When Jerry Seinfeld says that he refuses to play college campuses any more, because they are “too PC”, it was conflated with the moral panic about the coddling of the American mind. But it is not that students are taking offence at his jokes, but because his jokes are, like the Carry On films, based on a worldview that is not shared by a younger generation. I gave up university gigs after standing on a stage in front of an audience of students and thinking “I have absolutely nothing to say to you” – and that is because my shtick is dependent on a mindset that Millennials do not share.  This does not bother me (although it bothered my agent).

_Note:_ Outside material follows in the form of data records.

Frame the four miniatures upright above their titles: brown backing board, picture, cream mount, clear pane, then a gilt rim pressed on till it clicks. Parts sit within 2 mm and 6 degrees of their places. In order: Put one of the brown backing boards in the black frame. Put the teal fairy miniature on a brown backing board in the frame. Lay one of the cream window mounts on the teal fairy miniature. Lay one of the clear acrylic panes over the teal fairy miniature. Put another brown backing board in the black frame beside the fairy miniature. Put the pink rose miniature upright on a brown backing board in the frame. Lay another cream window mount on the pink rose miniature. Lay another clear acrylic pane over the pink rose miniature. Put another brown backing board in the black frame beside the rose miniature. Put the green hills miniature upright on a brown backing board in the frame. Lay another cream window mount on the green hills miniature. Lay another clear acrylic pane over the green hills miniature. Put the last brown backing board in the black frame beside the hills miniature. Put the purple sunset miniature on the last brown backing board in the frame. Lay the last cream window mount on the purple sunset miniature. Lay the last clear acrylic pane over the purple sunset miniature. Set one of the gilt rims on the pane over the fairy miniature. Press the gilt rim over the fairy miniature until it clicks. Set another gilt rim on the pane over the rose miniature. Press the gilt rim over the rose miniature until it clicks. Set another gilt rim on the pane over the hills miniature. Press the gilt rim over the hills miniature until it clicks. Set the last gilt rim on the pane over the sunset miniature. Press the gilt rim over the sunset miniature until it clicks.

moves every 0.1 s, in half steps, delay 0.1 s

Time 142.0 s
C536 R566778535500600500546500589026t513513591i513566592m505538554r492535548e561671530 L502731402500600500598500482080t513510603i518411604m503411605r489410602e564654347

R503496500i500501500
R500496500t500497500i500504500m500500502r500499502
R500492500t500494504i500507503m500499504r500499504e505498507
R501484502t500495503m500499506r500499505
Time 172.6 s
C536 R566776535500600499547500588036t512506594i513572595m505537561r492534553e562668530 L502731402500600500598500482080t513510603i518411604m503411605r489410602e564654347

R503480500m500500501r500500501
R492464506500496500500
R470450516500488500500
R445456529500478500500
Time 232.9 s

What did bother me was the time I did a show called Stand-Up Philosophy. This is a gig where comedians attempt philosophy, and philosophers attempt comedy, with varying degrees of success; this particular show was on the subject of Sexual Ethics. I made a point to the effect that, if opinion X was correct (which it isn’t), then rape would be permissible under condition Y – and spent the rest of the evening being shouted at by students who thought that I was advocating rape, and shouldn’t even have been allowed to mention the word, and so on – without ever considering the possibility that opinion X could be wrong.

There are situations where PC culture is dangerous, stifling wrongthink. But asking comics to make jokes that the audience is going to find funny is not one of them.


Andrew Watts was a comedian for 12 years, during which time he performed in the UK, Ireland, Europe and New Zealand.